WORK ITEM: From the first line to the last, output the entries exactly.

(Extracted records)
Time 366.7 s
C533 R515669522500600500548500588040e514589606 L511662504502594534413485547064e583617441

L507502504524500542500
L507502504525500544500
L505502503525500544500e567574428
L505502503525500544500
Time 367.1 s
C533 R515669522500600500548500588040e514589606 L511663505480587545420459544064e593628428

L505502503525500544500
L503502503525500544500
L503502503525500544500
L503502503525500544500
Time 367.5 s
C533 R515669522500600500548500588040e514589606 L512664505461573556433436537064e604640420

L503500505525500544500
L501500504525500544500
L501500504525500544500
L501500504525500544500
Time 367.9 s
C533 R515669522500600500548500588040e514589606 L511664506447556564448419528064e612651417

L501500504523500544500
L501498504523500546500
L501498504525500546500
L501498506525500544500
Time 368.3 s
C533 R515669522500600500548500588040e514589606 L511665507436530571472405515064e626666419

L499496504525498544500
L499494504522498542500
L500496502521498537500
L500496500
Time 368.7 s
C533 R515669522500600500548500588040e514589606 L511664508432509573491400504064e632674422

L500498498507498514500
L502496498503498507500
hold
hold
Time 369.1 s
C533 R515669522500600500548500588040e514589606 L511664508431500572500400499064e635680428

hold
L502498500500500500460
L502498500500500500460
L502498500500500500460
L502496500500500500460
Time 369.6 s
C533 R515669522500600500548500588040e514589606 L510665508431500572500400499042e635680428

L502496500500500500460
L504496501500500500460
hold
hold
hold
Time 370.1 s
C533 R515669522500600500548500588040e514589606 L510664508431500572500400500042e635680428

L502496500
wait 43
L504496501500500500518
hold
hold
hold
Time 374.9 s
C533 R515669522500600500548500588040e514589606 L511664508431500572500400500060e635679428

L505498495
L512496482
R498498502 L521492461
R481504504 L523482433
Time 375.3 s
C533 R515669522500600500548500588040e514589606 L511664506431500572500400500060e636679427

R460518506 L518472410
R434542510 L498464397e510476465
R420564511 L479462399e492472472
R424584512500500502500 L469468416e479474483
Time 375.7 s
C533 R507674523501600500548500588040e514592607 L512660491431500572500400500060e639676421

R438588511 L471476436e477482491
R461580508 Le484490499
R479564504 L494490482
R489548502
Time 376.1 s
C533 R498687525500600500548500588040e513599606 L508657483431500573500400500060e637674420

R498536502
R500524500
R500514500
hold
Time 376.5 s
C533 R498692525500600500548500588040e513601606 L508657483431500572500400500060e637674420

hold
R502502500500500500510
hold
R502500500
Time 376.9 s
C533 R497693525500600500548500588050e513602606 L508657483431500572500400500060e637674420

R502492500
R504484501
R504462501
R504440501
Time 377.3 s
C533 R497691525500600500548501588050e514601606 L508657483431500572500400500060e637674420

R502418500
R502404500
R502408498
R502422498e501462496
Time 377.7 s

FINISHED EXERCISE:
Time 366.7 s
C533 R515669522500600500548500588040e514589606 L511662504502594534413485547064e583617441

L507502504524500542500
L507502504525500544500
L505502503525500544500e567574428
L505502503525500544500
Time 367.1 s
C533 R515669522500600500548500588040e514589606 L511663505480587545420459544064e593628428

L505502503525500544500
L503502503525500544500
L503502503525500544500
L503502503525500544500
Time 367.5 s
C533 R515669522500600500548500588040e514589606 L512664505461573556433436537064e604640420

L503500505525500544500
L501500504525500544500
L501500504525500544500
L501500504525500544500
Time 367.9 s
C533 R515669522500600500548500588040e514589606 L511664506447556564448419528064e612651417

L501500504523500544500
L501498504523500546500
L501498504525500546500
L501498506525500544500
Time 368.3 s
C533 R515669522500600500548500588040e514589606 L511665507436530571472405515064e626666419

L499496504525498544500
L499494504522498542500
L500496502521498537500
L500496500
Time 368.7 s
C533 R515669522500600500548500588040e514589606 L511664508432509573491400504064e632674422

L500498498507498514500
L502496498503498507500
hold
hold
Time 369.1 s
C533 R515669522500600500548500588040e514589606 L511664508431500572500400499064e635680428

hold
L502498500500500500460
L502498500500500500460
L502498500500500500460
L502496500500500500460
Time 369.6 s
C533 R515669522500600500548500588040e514589606 L510665508431500572500400499042e635680428

L502496500500500500460
L504496501500500500460
hold
hold
hold
Time 370.1 s
C533 R515669522500600500548500588040e514589606 L510664508431500572500400500042e635680428

L502496500
wait 43
L504496501500500500518
hold
hold
hold
Time 374.9 s
C533 R515669522500600500548500588040e514589606 L511664508431500572500400500060e635679428

L505498495
L512496482
R498498502 L521492461
R481504504 L523482433
Time 375.3 s
C533 R515669522500600500548500588040e514589606 L511664506431500572500400500060e636679427

R460518506 L518472410
R434542510 L498464397e510476465
R420564511 L479462399e492472472
R424584512500500502500 L469468416e479474483
Time 375.7 s
C533 R507674523501600500548500588040e514592607 L512660491431500572500400500060e639676421

R438588511 L471476436e477482491
R461580508 Le484490499
R479564504 L494490482
R489548502
Time 376.1 s
C533 R498687525500600500548500588040e513599606 L508657483431500573500400500060e637674420

R498536502
R500524500
R500514500
hold
Time 376.5 s
C533 R498692525500600500548500588040e513601606 L508657483431500572500400500060e637674420

hold
R502502500500500500510
hold
R502500500
Time 376.9 s
C533 R497693525500600500548500588050e513602606 L508657483431500572500400500060e637674420

R502492500
R504484501
R504462501
R504440501
Time 377.3 s
C533 R497691525500600500548501588050e514601606 L508657483431500572500400500060e637674420

R502418500
R502404500
R502408498
R502422498e501462496
Time 377.7 s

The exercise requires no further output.